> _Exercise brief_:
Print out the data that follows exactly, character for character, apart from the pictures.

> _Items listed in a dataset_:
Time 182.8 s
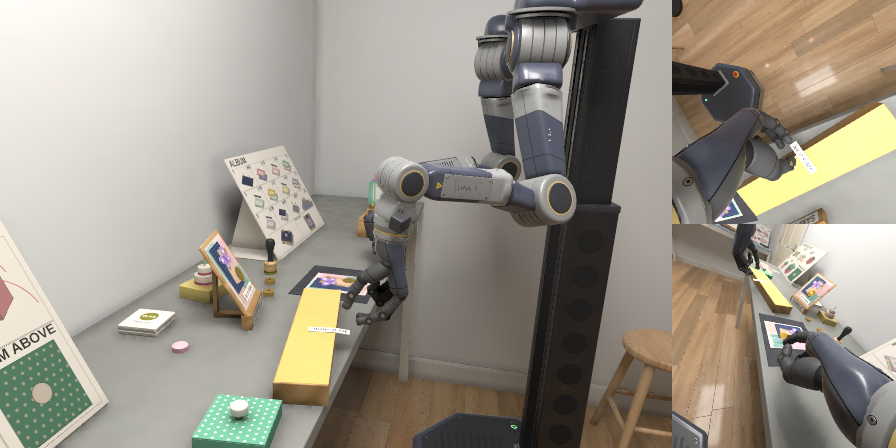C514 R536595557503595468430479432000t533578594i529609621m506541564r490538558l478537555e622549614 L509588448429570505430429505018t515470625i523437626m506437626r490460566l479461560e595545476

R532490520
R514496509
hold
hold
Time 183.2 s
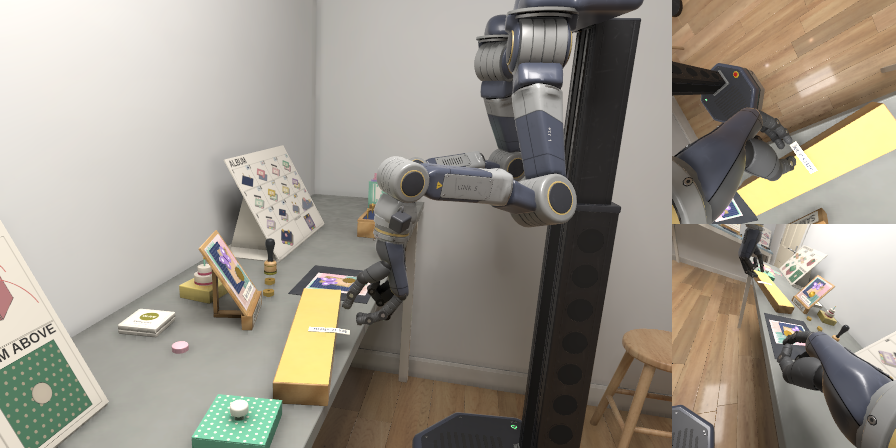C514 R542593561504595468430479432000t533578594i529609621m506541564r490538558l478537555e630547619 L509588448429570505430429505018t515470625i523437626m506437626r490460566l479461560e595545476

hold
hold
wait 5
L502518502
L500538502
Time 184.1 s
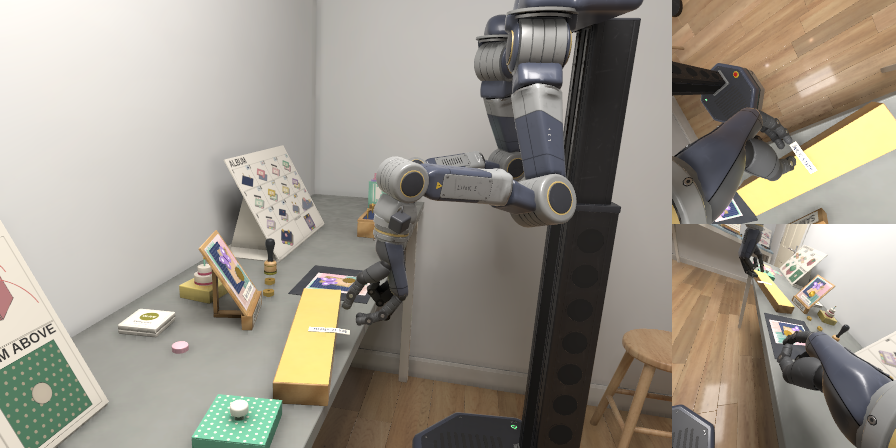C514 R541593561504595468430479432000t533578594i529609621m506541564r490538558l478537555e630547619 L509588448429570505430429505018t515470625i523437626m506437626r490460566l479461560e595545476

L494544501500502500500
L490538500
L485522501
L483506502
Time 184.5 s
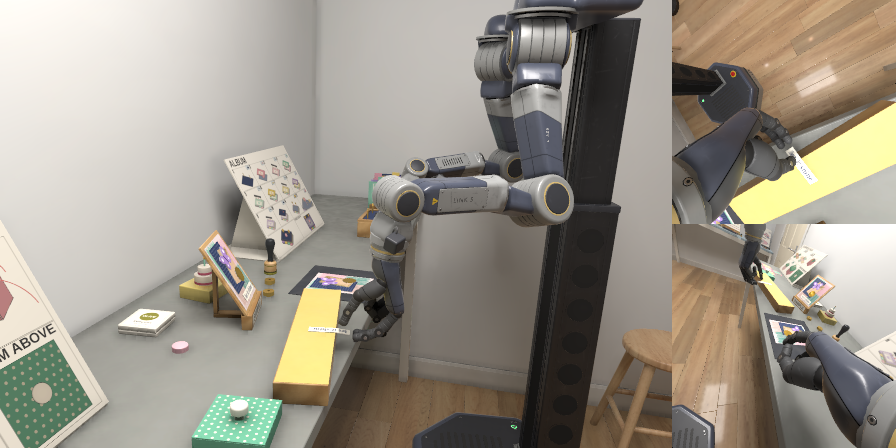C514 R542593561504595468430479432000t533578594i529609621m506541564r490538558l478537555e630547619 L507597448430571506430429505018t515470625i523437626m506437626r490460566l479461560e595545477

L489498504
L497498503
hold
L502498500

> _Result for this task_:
Time 182.8 s
C514 R536595557503595468430479432000t533578594i529609621m506541564r490538558l478537555e622549614 L509588448429570505430429505018t515470625i523437626m506437626r490460566l479461560e595545476

R532490520
R514496509
hold
hold
Time 183.2 s
C514 R542593561504595468430479432000t533578594i529609621m506541564r490538558l478537555e630547619 L509588448429570505430429505018t515470625i523437626m506437626r490460566l479461560e595545476

hold
hold
wait 5
L502518502
L500538502
Time 184.1 s
C514 R541593561504595468430479432000t533578594i529609621m506541564r490538558l478537555e630547619 L509588448429570505430429505018t515470625i523437626m506437626r490460566l479461560e595545476

L494544501500502500500
L490538500
L485522501
L483506502
Time 184.5 s
C514 R542593561504595468430479432000t533578594i529609621m506541564r490538558l478537555e630547619 L507597448430571506430429505018t515470625i523437626m506437626r490460566l479461560e595545477

L489498504
L497498503
hold
L502498500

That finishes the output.